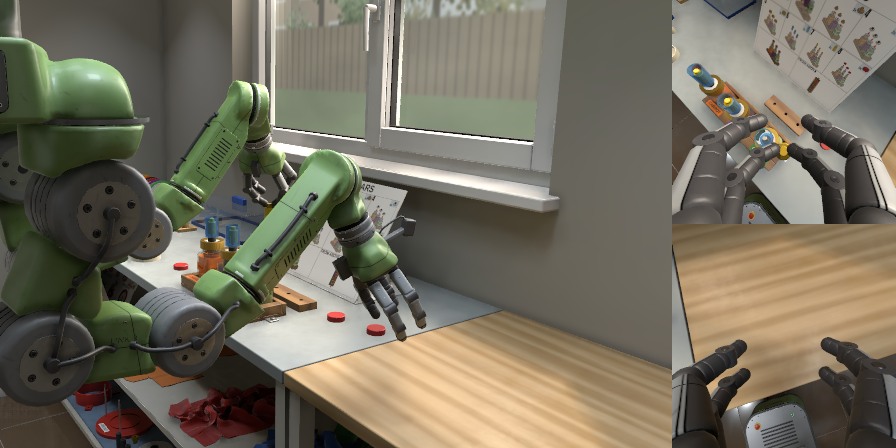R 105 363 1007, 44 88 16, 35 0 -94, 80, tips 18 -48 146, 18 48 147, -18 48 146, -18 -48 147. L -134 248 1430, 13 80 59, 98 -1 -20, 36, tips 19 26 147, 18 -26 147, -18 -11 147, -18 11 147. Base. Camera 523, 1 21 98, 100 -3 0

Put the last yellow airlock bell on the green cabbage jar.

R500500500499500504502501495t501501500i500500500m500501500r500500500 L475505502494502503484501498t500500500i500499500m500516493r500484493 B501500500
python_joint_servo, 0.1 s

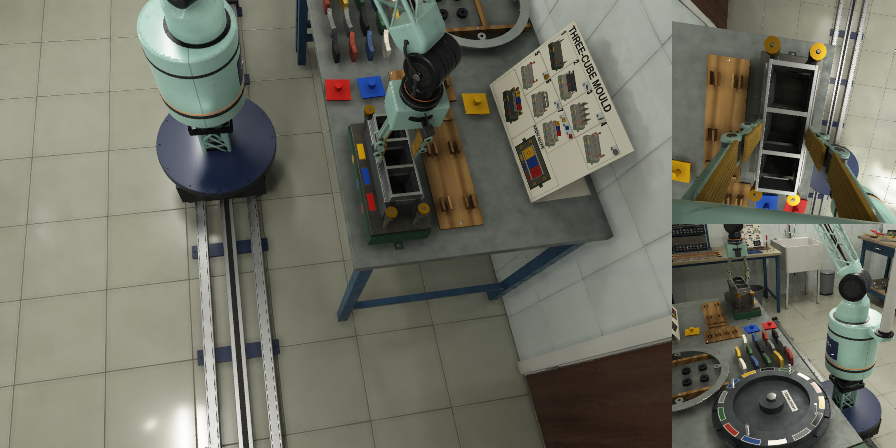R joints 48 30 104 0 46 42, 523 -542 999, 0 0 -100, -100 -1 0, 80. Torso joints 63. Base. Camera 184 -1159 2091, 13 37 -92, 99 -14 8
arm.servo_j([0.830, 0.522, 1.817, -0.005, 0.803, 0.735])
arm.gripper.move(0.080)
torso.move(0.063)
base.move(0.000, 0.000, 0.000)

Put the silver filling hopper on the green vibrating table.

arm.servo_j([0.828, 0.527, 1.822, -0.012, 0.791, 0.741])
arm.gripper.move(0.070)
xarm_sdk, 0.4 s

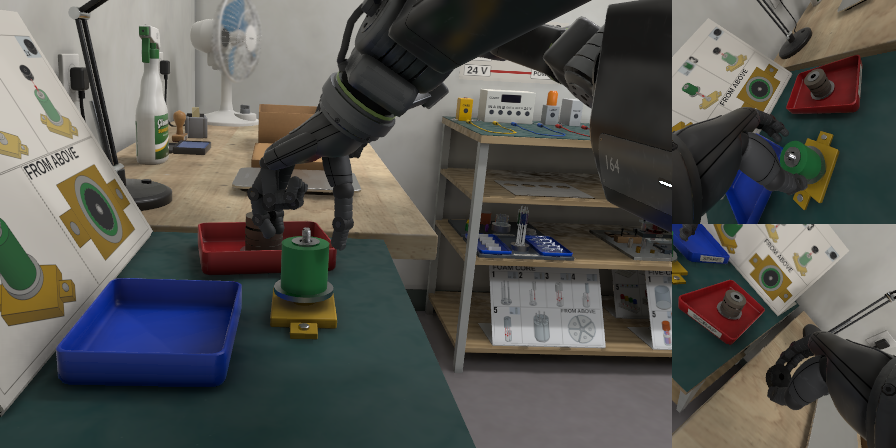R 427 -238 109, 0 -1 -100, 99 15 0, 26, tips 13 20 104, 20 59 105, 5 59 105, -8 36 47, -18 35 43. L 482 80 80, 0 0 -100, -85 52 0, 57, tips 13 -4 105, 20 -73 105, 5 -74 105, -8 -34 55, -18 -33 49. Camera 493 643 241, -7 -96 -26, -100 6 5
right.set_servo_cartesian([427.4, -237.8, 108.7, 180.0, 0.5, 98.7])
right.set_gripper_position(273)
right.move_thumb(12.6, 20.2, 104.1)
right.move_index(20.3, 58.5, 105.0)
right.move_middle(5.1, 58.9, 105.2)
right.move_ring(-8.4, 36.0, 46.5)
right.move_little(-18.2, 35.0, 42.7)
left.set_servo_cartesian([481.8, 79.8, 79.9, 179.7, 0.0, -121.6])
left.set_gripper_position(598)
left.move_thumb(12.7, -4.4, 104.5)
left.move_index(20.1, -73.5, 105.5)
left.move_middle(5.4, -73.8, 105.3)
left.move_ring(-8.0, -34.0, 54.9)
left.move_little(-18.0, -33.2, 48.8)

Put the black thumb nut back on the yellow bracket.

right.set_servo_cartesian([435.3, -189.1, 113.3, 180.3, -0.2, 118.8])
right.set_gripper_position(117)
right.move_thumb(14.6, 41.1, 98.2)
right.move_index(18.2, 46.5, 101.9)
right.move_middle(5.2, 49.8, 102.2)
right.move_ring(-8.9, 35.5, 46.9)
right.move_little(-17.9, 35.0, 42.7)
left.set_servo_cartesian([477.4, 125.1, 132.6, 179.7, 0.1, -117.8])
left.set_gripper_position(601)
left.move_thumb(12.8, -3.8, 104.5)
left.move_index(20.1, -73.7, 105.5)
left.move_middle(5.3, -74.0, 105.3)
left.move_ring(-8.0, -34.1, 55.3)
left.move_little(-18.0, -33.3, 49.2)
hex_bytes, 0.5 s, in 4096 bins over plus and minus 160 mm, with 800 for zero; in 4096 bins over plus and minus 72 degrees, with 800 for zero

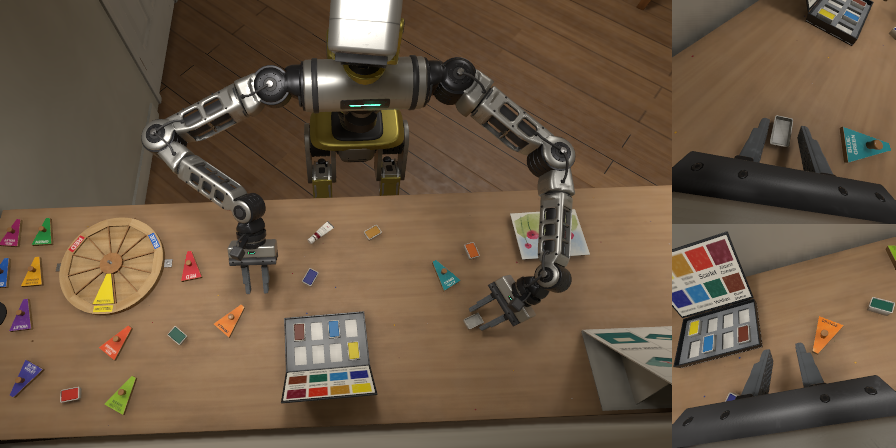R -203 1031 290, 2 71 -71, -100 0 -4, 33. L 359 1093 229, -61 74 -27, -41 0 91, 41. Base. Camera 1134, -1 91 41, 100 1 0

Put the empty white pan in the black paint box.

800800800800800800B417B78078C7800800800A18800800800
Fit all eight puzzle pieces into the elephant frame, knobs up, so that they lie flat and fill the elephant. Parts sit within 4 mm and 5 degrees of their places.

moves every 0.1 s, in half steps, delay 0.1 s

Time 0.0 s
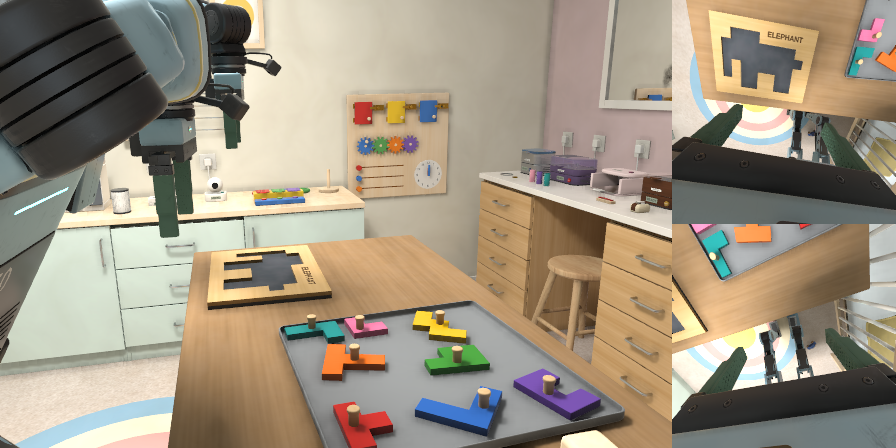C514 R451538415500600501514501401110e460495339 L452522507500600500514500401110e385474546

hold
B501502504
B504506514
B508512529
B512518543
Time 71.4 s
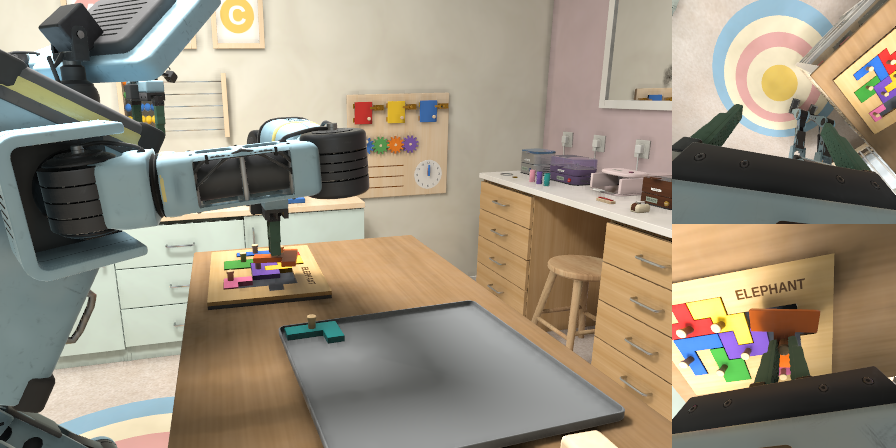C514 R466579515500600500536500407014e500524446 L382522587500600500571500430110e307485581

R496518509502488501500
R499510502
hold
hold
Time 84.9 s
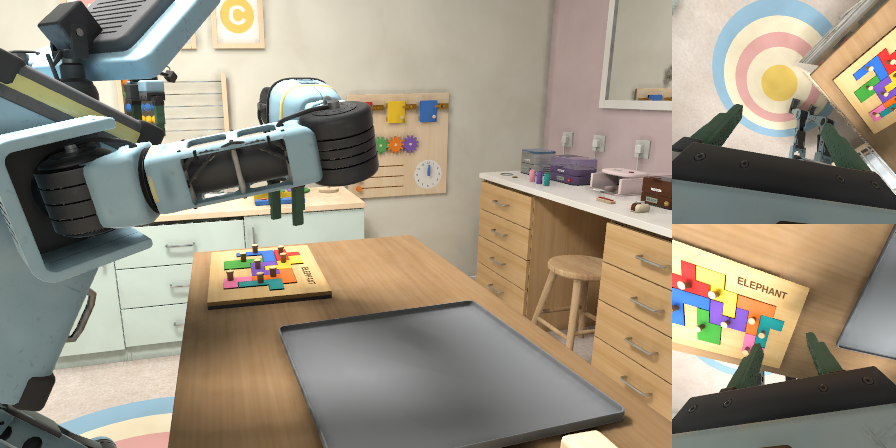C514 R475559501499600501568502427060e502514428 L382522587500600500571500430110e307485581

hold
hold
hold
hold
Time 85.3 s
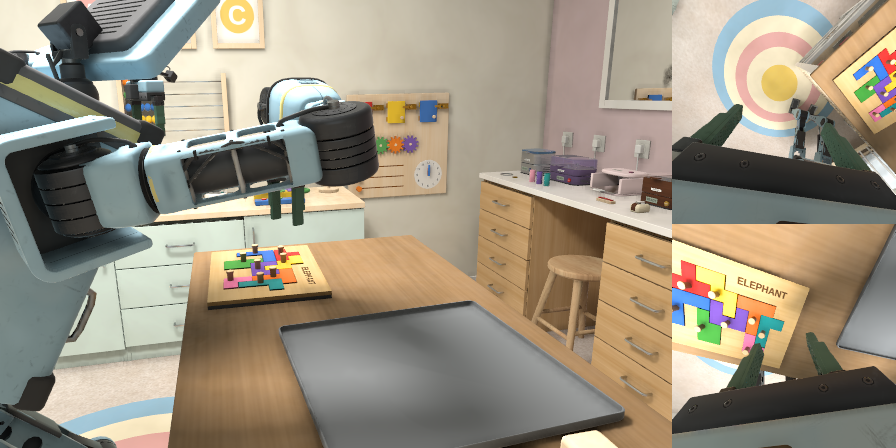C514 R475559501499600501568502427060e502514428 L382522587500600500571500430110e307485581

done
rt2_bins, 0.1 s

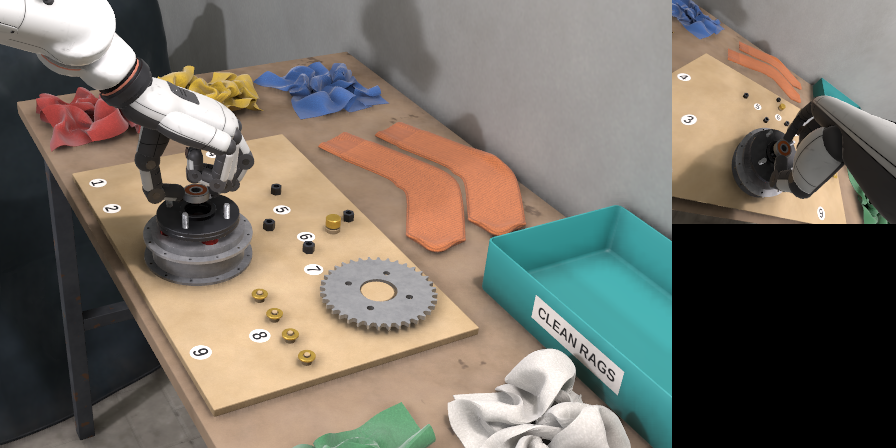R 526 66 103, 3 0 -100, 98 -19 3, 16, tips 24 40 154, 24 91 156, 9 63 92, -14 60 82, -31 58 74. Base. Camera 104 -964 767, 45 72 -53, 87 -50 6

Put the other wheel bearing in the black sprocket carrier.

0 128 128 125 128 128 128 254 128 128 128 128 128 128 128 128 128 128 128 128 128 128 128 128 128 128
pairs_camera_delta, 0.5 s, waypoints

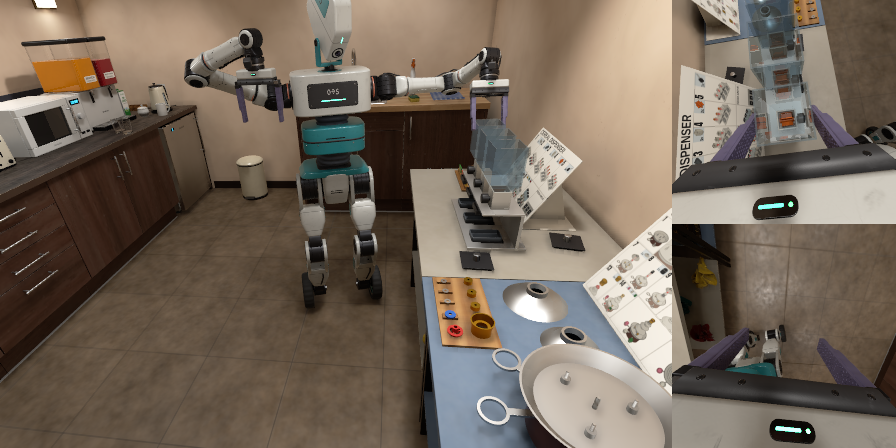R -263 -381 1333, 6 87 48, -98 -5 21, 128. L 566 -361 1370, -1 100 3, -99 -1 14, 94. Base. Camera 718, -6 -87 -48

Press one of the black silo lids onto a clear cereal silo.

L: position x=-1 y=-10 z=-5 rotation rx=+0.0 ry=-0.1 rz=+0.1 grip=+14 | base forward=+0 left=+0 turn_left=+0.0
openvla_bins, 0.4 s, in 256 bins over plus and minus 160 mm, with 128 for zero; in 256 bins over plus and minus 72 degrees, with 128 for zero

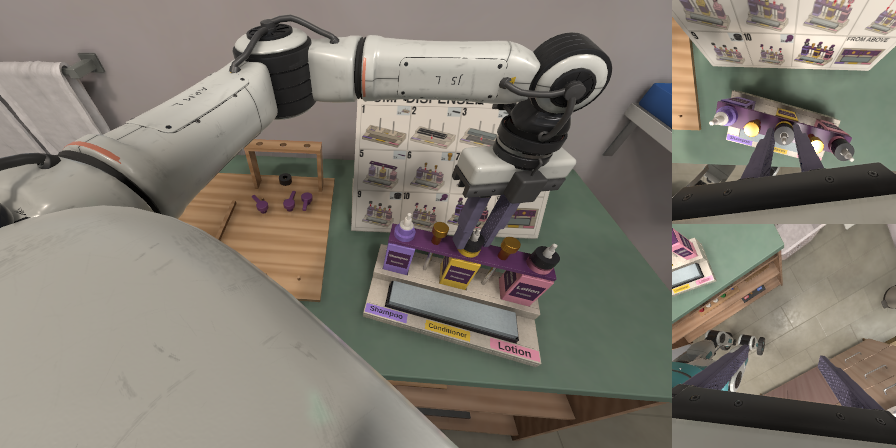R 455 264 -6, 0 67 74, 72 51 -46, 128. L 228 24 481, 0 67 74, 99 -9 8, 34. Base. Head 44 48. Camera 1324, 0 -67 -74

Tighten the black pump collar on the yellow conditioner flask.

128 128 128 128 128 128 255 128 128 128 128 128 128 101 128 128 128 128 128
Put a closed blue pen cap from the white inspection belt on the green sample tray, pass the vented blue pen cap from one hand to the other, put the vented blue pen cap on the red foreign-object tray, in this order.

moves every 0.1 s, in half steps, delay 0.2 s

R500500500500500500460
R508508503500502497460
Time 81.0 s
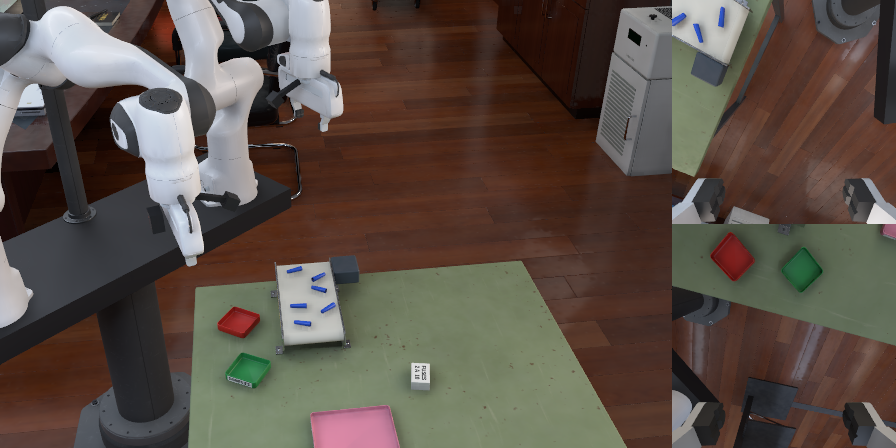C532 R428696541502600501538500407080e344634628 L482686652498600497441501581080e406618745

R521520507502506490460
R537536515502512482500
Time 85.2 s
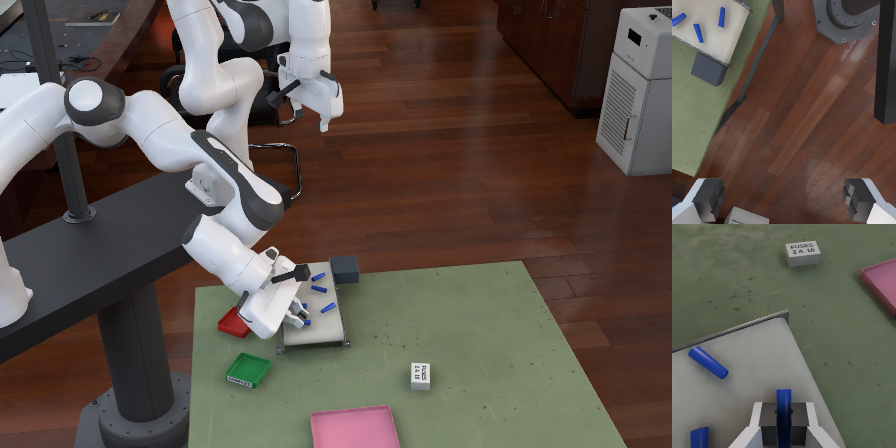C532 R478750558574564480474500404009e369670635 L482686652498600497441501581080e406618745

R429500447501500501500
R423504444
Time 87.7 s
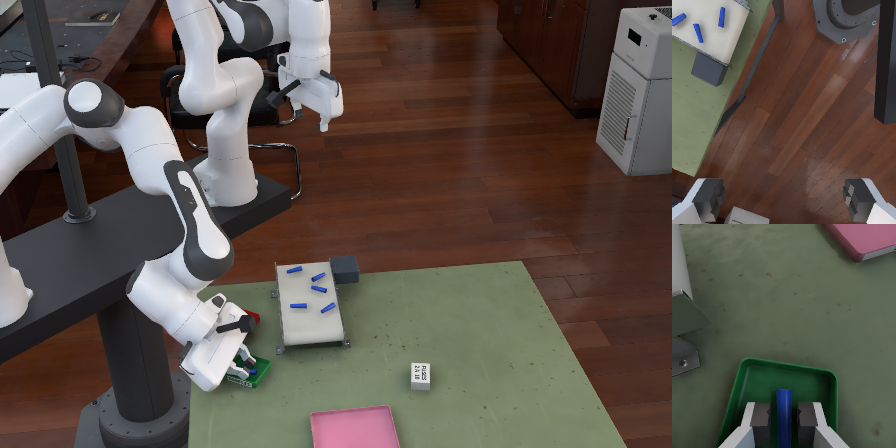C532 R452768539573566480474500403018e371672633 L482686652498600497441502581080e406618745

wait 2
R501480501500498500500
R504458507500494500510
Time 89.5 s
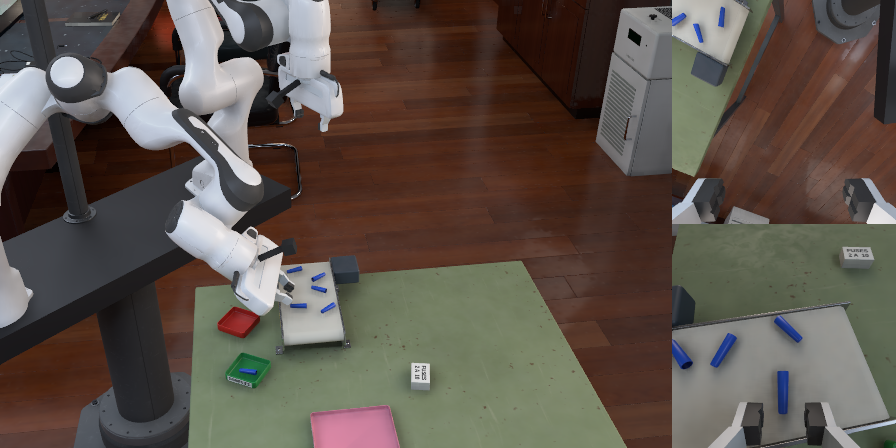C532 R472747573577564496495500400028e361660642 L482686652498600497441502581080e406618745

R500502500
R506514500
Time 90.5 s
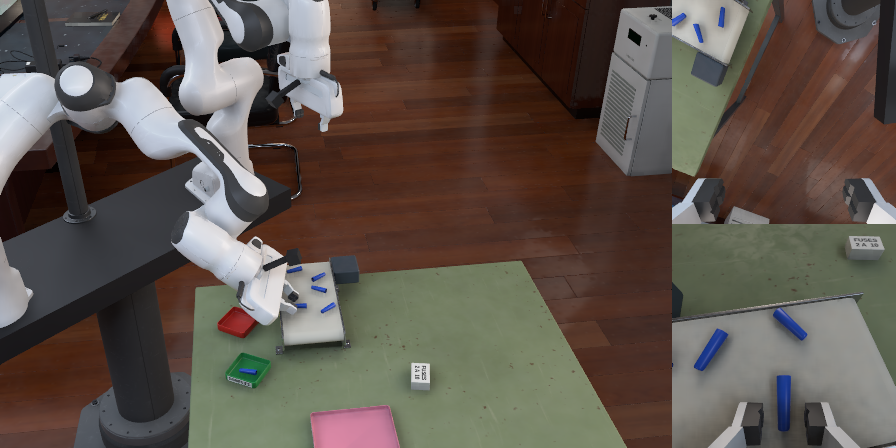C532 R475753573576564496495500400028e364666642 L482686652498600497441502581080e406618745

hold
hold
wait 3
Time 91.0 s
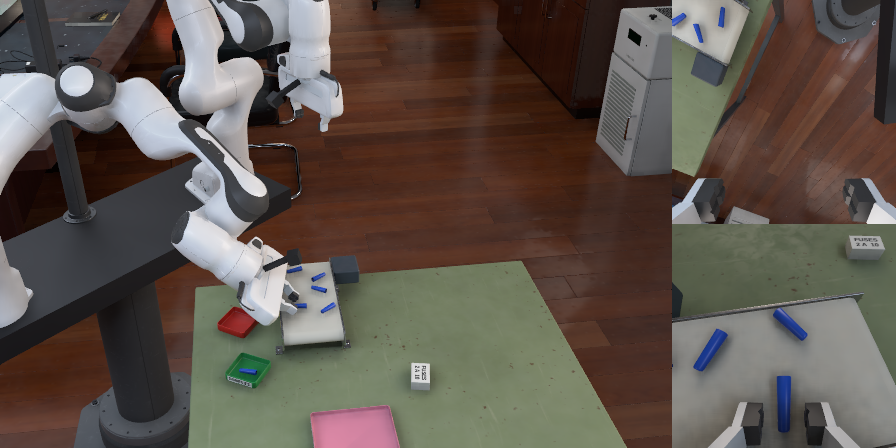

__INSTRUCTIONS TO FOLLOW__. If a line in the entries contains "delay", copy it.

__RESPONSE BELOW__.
moves every 0.1 s, in half steps, delay 0.1 s
moves every 0.1 s, in half steps, delay 0.2 s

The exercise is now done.